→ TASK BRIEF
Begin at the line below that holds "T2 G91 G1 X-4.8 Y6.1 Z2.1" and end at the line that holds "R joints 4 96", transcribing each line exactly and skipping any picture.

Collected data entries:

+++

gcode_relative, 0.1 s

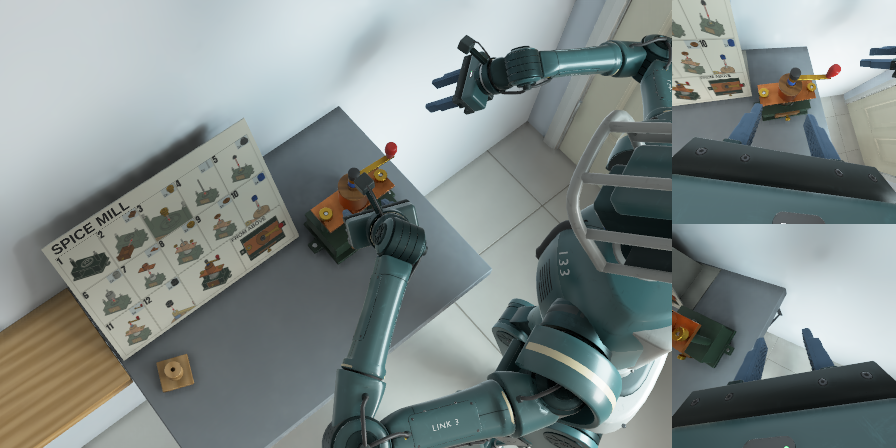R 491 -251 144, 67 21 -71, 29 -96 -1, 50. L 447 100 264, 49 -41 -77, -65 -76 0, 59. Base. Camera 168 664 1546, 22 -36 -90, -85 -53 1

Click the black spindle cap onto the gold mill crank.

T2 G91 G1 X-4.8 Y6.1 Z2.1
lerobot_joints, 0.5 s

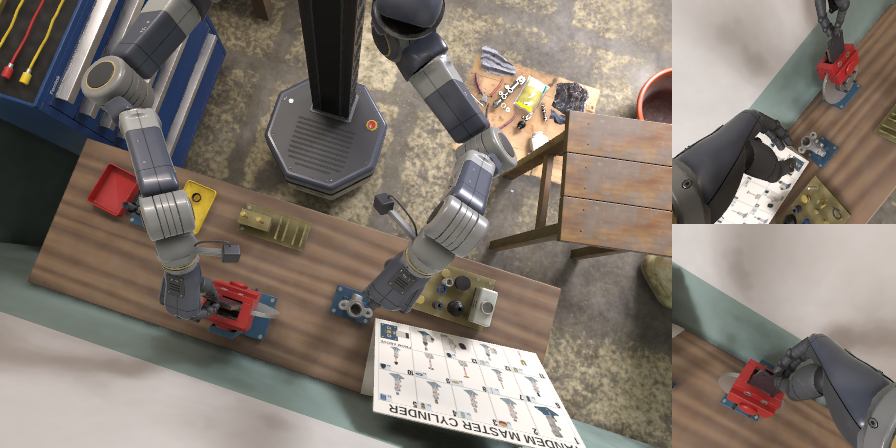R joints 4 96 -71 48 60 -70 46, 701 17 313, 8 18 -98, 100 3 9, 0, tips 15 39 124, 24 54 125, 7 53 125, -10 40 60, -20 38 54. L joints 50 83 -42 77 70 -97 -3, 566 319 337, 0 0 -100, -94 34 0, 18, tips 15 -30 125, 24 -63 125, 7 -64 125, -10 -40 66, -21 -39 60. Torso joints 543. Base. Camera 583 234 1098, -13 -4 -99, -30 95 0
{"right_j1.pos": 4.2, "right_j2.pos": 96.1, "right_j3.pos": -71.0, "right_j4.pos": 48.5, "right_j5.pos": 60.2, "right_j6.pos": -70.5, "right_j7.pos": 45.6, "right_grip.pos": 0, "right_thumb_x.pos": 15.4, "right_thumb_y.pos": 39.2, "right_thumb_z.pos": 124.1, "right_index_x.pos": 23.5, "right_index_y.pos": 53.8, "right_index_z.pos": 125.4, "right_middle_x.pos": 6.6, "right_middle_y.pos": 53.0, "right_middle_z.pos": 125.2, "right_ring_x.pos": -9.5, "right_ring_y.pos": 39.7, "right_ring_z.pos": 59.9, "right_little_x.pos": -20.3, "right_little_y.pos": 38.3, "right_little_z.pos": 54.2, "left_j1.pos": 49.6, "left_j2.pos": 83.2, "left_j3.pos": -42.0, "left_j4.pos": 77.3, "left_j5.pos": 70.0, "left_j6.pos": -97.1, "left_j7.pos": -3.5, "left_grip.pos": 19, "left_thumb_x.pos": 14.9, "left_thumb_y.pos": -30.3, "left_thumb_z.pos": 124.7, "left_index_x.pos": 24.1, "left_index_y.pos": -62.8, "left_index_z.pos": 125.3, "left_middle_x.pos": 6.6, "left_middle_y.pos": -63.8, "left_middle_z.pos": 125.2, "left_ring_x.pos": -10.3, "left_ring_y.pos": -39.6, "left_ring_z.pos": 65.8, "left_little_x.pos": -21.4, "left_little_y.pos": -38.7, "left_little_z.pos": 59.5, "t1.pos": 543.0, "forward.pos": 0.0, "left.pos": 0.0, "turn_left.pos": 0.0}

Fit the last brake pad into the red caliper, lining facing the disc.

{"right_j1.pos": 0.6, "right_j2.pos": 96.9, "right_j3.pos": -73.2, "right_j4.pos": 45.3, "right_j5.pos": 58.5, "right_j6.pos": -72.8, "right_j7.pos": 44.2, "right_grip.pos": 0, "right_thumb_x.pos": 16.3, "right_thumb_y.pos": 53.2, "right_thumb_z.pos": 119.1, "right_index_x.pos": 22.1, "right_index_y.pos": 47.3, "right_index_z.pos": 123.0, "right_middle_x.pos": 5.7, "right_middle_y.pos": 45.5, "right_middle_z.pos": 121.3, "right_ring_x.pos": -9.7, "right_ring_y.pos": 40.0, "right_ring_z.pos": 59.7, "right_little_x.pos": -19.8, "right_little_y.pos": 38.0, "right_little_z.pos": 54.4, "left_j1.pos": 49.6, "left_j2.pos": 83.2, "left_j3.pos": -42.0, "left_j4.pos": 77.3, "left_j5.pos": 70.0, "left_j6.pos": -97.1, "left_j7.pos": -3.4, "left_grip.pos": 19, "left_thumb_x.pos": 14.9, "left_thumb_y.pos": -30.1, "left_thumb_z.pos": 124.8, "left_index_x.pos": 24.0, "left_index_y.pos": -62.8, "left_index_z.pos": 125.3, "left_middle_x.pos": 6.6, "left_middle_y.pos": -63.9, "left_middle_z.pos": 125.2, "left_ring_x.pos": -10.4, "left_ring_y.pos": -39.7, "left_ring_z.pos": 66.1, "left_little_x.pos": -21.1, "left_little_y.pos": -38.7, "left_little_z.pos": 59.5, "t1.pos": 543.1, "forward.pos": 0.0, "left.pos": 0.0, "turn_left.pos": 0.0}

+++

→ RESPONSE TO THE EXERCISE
T2 G91 G1 X-4.8 Y6.1 Z2.1
lerobot_joints, 0.5 s

R joints 4 96 -71 48 60 -70 46, 701 17 313, 8 18 -98, 100 3 9, 0, tips 15 39 124, 24 54 125, 7 53 125, -10 40 60, -20 38 54. L joints 50 83 -42 77 70 -97 -3, 566 319 337, 0 0 -100, -94 34 0, 18, tips 15 -30 125, 24 -63 125, 7 -64 125, -10 -40 66, -21 -39 60. Torso joints 543. Base. Camera 583 234 1098, -13 -4 -99, -30 95 0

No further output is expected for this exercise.